I did the next logical thing, I strace’d the processes that were dying unexpectedly on me. Worst of all was yum, it would just die with a “Bus Error”. Strace revealed it was hitting massive ENOSPC (no space left) errors trying to open files on the hard drive. df reported the filesystem as exactly 27% full. A google search revealed this as a known bug, but no one else has really had the problem until their filesystem reached over 75% full. So why was mine being the opposite? I theorized that it may have been because of loads and loads of useless metadata across the hard drive. I rebooted (the only thing that fixed the ENOSPC errors) and installed the btrfs-progs package. This package includes userspace utilities needed to create, check, modify and correct any inconsistencies in the btrfs filesystem. I ran a btrfsck, which reported no problems. I read that it may be useful to re-examine my metadata by forcing a balance of it across all drives, even though it only existed on one partition. This is done with the command “btrfs-vol -b /”. Kicker – this operation, after about 5 minutes of heavily accessing the drive, segfaulted. I was left with a half-balanced btrfs system, ENOSPC errors everywhere, and a feeling like this was the beginning of the end.
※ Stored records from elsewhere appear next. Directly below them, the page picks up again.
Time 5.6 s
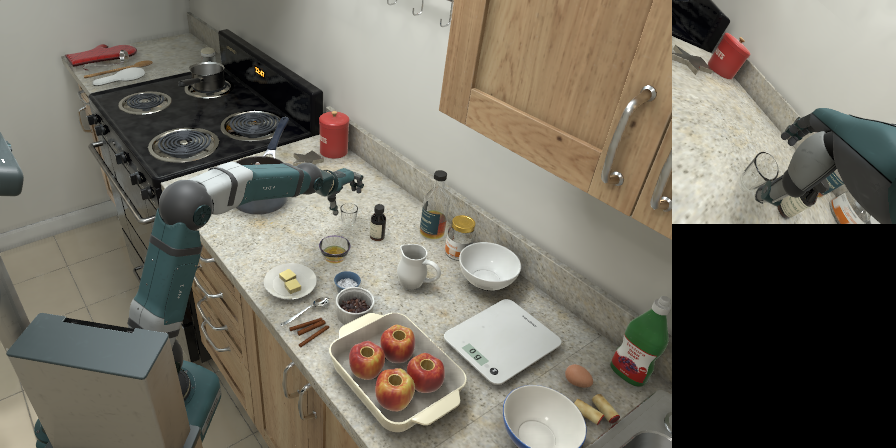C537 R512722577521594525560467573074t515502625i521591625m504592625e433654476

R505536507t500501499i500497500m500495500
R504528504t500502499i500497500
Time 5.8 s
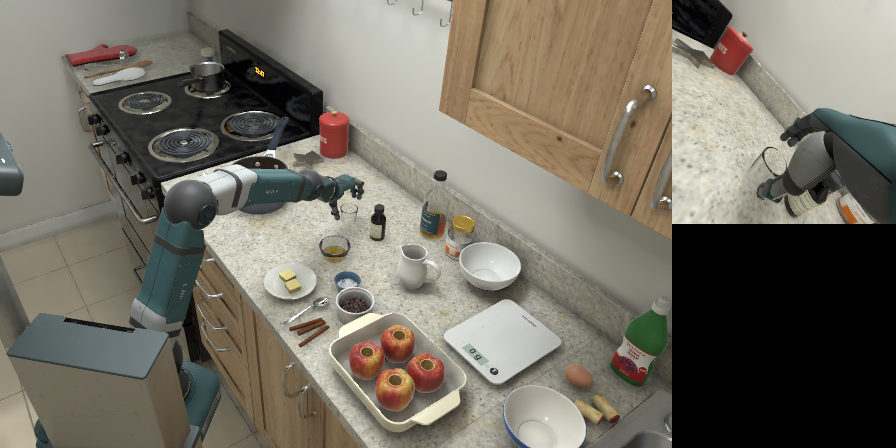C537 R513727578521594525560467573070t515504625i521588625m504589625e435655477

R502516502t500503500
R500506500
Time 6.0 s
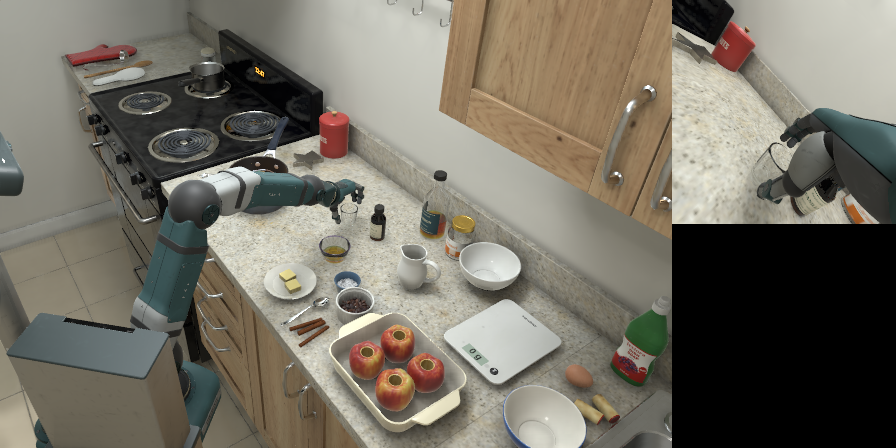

I didn’t quite want to give up yet, but I also wanted a usable machine. I had read somewhere that kernel 2.6.30 had an insane number of btrfs improvements. On a personal wish, I downloaded the kernel source for 2.6.31 and compiled. Booting into the new kernel was like a breath of fresh air.
SIDE NOTE: kernel > 2.6.30 is awesome. readahead is now merged into the kernel source for MUCH faster booting. There have been a ludicrous amount of improvements, check the changelog on kernel.org for a good list of these changes.
Anyway, the new kernel loaded up just fine. The errors held off for a bit, long enough to make me think they were gone. But then they came back full-force. The balance segfaulted again. The fsck said nothing was wrong. No one had any idea what was going on. I do like to help the open source community, but I simply don’t have time at the present to dig through hundreds of thousands of C code source lines in order to fix a bug this serious. After filing 4 bug reports, submitting probably close to 50 kernel errors, and genuinely giving it my best college try, I was done with btrfs. I rebooted into anaconda and formatted my system as ext4 and went along my way. Yes, I know you can *theoretically* convert a btrfs volume to ext4, but with the structure so far destroyed, I didn’t even bother wasting my time.
Moral? I guess just know what you’re getting into if you decide to give btrfs a try. When the kernel developers say that a feature is experimental, take that literally. There is no warning here, only some sound advice – proceed at your own risk, make plenty of backups, and just generally don’t expect too much of the filesystem at this early stage of it’s development.